Commander in Chief

About a year ago, Garry Wills had some thoughtful things to say about the notion of the president as commander-in-chief and about what that role has evolved and is evolving into. He talked about the militarization of our politics, the way “wartime discipline” has become the norm rather than the exception, and about the glorification of the president as a military leader.

I can’t improve on what Wills said. But I can register alarm at the sudden, crazy veering of Hillary Clinton to inform the world that she and John McCain are commander-in-chief material, while Barack Obama is not.

My friend Pete sent me this quote, which I find in a Baltimore Sun blog:

“I think that since we now know Sen. (John) McCain will be the nominee for the Republican Party, national security will be front and center in this election. We all know that. And I think it’s imperative that each of us be able to demonstrate we can cross the commander-in-chief threshold,” the New York senator told reporters crowded into an infant’s bedroom-sized hotel conference room in Washington.

“I believe that I’ve done that. Certainly, Sen. McCain has done that and you’ll have to ask Sen. Obama with respect to his candidacy,” she said.

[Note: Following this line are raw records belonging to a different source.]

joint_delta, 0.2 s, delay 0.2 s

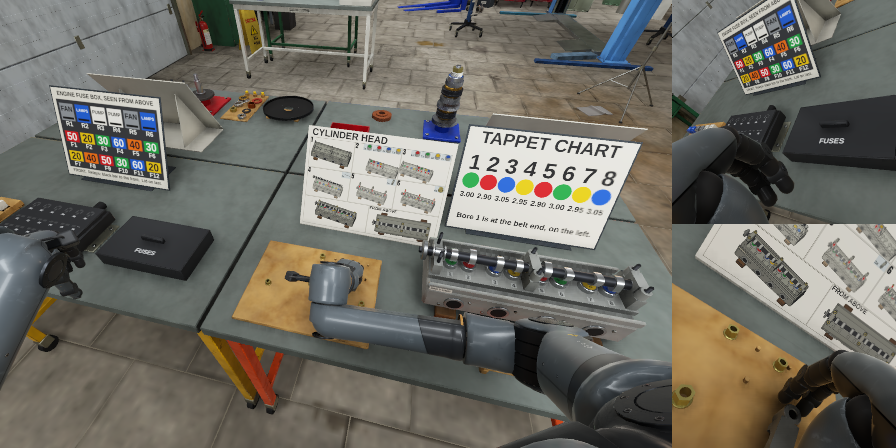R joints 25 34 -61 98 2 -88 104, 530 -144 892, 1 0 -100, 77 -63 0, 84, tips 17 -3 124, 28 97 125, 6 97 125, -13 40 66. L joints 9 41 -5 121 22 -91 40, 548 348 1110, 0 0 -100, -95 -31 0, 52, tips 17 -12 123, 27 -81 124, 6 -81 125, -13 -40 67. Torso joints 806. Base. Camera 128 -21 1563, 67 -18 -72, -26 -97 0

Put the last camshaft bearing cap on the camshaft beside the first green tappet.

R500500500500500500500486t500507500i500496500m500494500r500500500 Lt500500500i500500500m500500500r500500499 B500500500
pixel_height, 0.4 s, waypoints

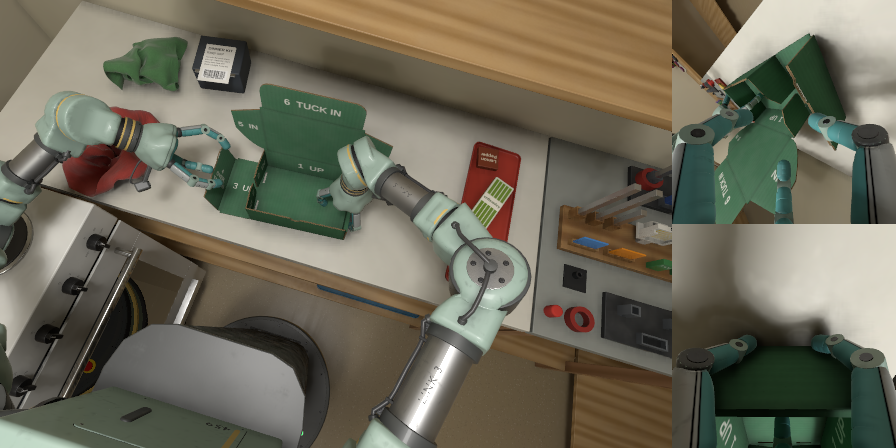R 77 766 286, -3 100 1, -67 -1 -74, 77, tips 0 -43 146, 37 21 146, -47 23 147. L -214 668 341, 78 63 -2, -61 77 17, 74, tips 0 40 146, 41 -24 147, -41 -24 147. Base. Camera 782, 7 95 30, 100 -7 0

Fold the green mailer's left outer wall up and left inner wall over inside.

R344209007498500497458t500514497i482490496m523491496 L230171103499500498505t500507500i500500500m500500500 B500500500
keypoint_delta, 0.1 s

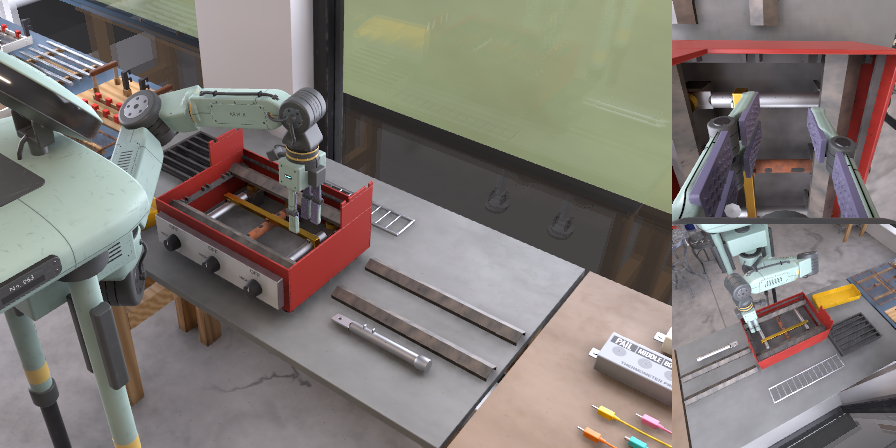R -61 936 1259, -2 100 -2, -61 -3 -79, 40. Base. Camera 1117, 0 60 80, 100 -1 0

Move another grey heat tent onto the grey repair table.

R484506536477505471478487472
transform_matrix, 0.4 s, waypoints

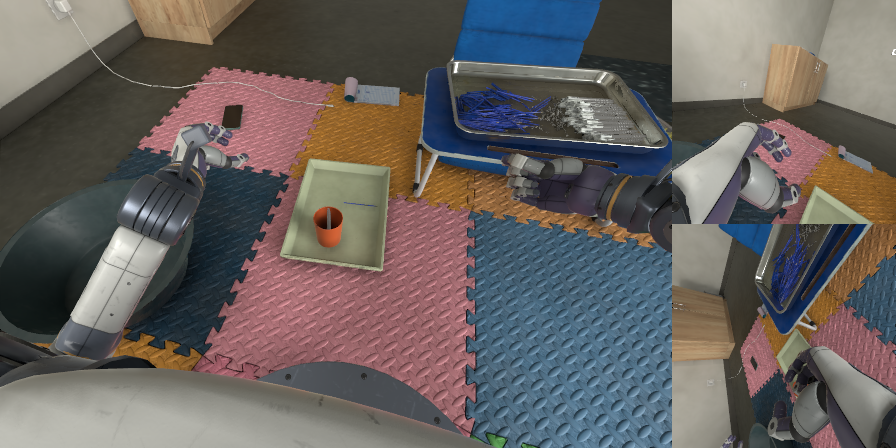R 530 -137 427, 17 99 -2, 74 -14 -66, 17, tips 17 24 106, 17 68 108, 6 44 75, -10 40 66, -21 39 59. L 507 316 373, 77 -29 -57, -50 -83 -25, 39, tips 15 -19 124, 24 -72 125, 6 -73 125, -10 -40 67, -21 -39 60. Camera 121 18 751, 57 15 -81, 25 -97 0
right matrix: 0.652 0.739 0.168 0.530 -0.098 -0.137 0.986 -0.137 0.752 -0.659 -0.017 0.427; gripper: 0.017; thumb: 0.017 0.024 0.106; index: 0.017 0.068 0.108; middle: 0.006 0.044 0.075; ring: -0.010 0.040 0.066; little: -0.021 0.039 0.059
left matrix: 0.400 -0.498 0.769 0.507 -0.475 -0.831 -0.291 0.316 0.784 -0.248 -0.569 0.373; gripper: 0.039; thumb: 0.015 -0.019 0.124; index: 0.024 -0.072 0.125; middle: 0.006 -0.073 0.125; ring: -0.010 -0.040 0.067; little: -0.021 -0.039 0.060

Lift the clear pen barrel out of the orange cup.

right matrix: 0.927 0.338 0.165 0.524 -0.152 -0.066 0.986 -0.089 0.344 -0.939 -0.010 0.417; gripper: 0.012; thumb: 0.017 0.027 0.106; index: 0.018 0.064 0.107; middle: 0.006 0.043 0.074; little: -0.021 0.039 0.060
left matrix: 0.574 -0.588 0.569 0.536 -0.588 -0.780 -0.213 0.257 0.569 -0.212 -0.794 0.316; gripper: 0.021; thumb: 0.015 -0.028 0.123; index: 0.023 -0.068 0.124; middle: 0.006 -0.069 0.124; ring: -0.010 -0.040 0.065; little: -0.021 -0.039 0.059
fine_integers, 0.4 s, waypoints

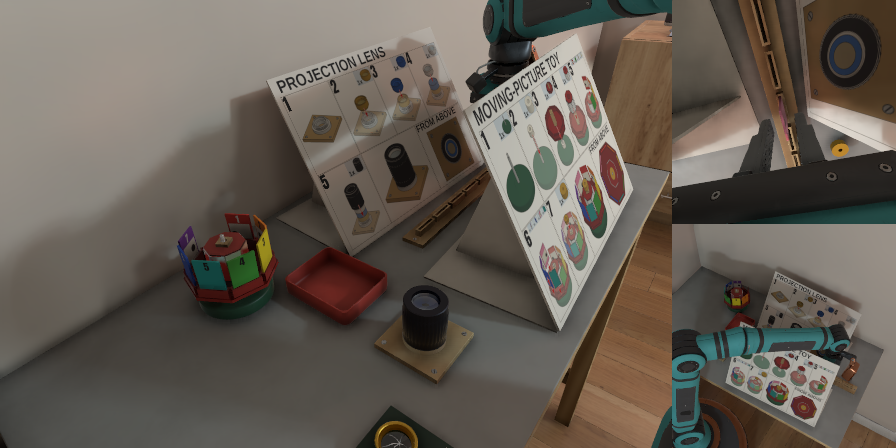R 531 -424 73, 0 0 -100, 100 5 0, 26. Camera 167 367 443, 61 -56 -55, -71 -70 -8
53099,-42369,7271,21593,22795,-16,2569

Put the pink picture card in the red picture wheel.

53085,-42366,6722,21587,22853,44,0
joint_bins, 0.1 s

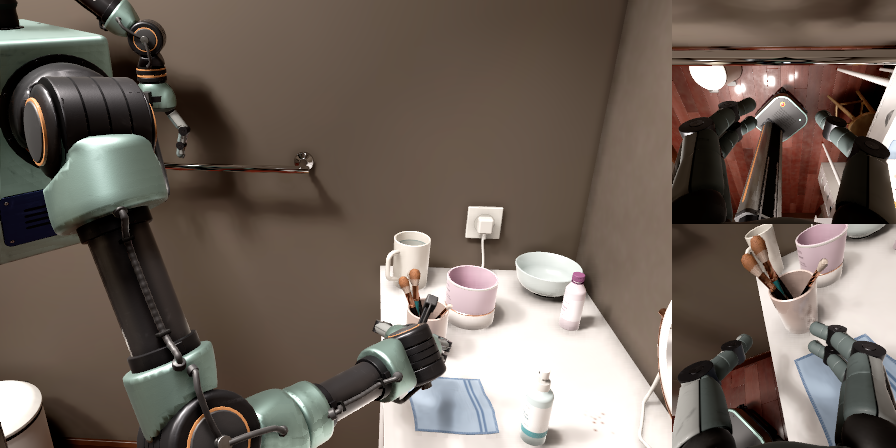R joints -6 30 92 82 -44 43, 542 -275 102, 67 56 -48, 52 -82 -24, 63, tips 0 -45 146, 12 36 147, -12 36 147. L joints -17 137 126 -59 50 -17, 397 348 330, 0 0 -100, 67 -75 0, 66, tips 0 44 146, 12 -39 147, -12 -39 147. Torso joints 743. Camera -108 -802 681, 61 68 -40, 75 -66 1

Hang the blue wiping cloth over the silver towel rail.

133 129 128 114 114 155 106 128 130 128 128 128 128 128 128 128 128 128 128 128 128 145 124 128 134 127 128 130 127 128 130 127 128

Sure. As Wills points out, everyone and his sister has to strike the military pose now (even when the effect is comic rather that martial). That part’s unfortunate, but no shock. What seems like lunacy, though, is the embrace of McCain. Yeah, that may help her in her contest with Obama. But apparently she cares nothing about what happens when she or Obama will actually be running against McCain. She’s endorsing him, for crying out loud.

But that’s not the only way in which she’s taking leave of her senses. She’s decided that she has to play act at the job of commander-in-chief. First with the “red phone” ad, and now — as the Sun’s blog describes — by holding what was described as a “cabinet style” press conference in the company of a bunch of military officers who support her. What she’s doing is working to reduce the primary campaign to the president’s military role. Again, this must be aimed solely at Obama, because no one can honestly believe she’ll compare favorably to McCain if that’s the way the campaign is framed.

It’s possible she’s given Obama an opening, though. The president’s military conduct during the last eight years was repudiated in the 2006 election. McCain’s rhetoric about war has become so extreme that, as my brother John pointed out, people are calling him McBush. Clinton is recklessly aligning herself with McCain (an act that, among other things, makes you wonder what, if anything, she really believes about Iraq). After the decade we’ve just gone through, and the prospect that continuing on the same path will not only cost trillions but cripple the armed forces the Bushes, Cheneys, McCains (and now Clintons) profess to love so much, wisdom, restraint and an open mind will look pretty good in the Oval Office. That’s Obama’s argument to make.